Using Reflection in Scala:
Go to $SCALA_HOME/bin>./bin/scala-shellscala>import org.apache.log4j.Logger
scala>import org.apache.Log4j.Level
scala>val sqlContext = new org.apache.spark.sql.SqlContext(sc)
scala>import sqlContext.CreateSchemaRDD
Create a case class to define the dimension of the table (case class arguments become names of the table)
scala>case class CurrentCcPrices (chkey: Int, chcode: String, chdesc: String, pamt: Double, pdesc: String, stdate: String, endate: String, currstatus: String)
Based on created case class create a RDD of CurrentCcPrices object
scala>val cprices = sc.textFile(“/home/src/main/resources/currentchargeprices.csv”)
.map(_.split(“,”)).map(p => CurrentCcPrices(p(0).trim.toInt , p(1), p(2), p(3).trim.toInt, p(4).trim.toDouble, p(5), p(6), p(7))
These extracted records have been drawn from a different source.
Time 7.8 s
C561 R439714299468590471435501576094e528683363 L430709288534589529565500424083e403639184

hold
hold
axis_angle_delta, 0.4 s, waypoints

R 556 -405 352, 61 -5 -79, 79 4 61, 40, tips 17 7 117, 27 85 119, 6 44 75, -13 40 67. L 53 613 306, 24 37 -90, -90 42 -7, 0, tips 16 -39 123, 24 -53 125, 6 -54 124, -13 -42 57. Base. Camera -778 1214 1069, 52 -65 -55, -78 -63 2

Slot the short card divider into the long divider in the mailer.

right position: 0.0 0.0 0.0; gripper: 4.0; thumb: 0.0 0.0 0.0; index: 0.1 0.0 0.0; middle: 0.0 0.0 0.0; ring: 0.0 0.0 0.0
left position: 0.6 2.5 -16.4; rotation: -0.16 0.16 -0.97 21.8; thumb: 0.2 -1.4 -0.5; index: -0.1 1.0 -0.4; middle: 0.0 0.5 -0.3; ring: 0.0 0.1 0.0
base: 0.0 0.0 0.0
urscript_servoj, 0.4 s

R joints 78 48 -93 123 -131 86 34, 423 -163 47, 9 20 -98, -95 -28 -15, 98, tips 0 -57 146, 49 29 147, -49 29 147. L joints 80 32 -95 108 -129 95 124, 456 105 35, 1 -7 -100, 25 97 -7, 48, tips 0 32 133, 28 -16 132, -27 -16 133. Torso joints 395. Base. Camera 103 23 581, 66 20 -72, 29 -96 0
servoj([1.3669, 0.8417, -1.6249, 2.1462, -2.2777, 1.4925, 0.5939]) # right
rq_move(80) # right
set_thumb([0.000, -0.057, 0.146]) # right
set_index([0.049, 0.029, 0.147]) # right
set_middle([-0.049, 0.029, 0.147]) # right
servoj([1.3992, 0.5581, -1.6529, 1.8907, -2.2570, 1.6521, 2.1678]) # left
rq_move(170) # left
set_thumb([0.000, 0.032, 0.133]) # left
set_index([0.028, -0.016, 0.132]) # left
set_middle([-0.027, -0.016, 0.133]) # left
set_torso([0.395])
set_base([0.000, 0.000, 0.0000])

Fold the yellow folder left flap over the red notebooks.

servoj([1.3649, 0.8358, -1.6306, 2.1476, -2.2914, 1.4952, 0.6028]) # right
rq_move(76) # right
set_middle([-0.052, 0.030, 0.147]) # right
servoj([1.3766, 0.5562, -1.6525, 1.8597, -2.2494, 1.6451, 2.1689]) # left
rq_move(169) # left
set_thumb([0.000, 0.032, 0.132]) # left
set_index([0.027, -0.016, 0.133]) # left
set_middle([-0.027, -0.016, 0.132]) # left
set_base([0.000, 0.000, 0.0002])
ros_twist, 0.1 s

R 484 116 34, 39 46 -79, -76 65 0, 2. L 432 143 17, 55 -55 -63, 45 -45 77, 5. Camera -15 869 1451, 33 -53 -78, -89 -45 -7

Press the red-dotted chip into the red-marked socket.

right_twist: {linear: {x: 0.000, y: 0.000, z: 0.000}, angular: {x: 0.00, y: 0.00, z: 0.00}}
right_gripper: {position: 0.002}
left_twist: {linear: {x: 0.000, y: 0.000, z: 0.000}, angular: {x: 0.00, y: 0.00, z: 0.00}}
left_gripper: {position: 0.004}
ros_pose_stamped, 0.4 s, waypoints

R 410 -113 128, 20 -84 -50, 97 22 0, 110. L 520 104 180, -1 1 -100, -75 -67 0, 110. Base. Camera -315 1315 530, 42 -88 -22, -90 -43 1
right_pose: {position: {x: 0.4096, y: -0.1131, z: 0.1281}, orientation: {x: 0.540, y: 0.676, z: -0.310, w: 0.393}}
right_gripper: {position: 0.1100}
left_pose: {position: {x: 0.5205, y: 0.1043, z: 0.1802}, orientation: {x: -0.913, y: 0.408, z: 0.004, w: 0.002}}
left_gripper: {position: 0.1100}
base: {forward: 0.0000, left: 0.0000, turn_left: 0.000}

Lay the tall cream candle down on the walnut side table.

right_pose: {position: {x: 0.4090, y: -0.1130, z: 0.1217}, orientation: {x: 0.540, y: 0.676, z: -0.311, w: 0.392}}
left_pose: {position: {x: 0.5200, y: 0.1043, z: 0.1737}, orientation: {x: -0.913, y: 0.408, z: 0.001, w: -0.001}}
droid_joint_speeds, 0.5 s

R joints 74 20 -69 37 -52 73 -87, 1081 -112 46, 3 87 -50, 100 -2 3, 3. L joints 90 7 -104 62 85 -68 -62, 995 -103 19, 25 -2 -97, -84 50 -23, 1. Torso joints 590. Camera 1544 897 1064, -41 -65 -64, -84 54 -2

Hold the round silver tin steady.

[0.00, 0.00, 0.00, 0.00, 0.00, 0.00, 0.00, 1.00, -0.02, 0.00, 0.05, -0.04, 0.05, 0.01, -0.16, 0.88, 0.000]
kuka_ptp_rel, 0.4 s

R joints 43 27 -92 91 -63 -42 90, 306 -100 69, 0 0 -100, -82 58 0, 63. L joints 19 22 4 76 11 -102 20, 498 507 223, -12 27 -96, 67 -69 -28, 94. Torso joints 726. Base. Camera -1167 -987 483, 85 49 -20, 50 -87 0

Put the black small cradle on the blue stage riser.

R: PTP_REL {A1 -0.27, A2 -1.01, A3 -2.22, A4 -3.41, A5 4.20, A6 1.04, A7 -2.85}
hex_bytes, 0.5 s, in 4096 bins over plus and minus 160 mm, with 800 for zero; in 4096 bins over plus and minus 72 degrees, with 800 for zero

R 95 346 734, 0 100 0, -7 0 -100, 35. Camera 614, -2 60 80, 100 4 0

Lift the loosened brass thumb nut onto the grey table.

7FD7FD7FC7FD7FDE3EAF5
If a csv file/textfile has more colums (example 30 columns) separated by “,” to pick the only the needed columns (a few)from the entire file :
{
scala>val cprices = sc.textFile(“/home/src/main/resources/currentchargeprices.txt”)
scala>val ncols = cprices.map(_.split(“,”)).map(p => Row(p(0).trim.toInt, p(1).trim,p(14).toInt,p(30).trim))
}
Register RDD AS TABLE:
scala>cprices.registerTempTable(“cprices”)
scala>cprices.cache()
Run SQL statements using the sql method provided by SQLContext
scala>val findPrices = sqlContext.sql(“select chkey, chcode, chdesc, pamt, pdesc,
stdate, endate from cprices where currstatus = ‘y’ order by chcode desc “)
scala>findPrices.count()
scala>findPrices.cache()
The results of the queries are SchemaRDD.
scala>findPrices .map(t => “charge_code: “ + t(1) + “,”+ “price_amount”: t(3)).collect().foreach(println)
To print top 10 results
scala>findPrices .map(t => “charge_code: “ + t(1) + “,”+ “price_amount”: t(3)).top(10).foreach(println)
_________________________________________________